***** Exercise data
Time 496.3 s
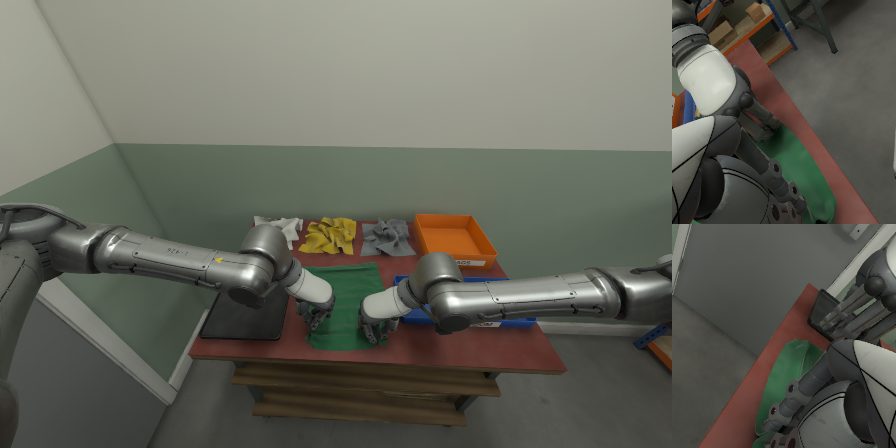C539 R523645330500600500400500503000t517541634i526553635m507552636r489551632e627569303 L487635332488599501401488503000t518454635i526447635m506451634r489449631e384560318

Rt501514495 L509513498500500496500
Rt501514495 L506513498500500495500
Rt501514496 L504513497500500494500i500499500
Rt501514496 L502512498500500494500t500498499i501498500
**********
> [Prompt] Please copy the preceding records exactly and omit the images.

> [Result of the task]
Time 496.3 s
C539 R523645330500600500400500503000t517541634i526553635m507552636r489551632e627569303 L487635332488599501401488503000t518454635i526447635m506451634r489449631e384560318

Rt501514495 L509513498500500496500
Rt501514495 L506513498500500495500
Rt501514496 L504513497500500494500i500499500
Rt501514496 L502512498500500494500t500498499i501498500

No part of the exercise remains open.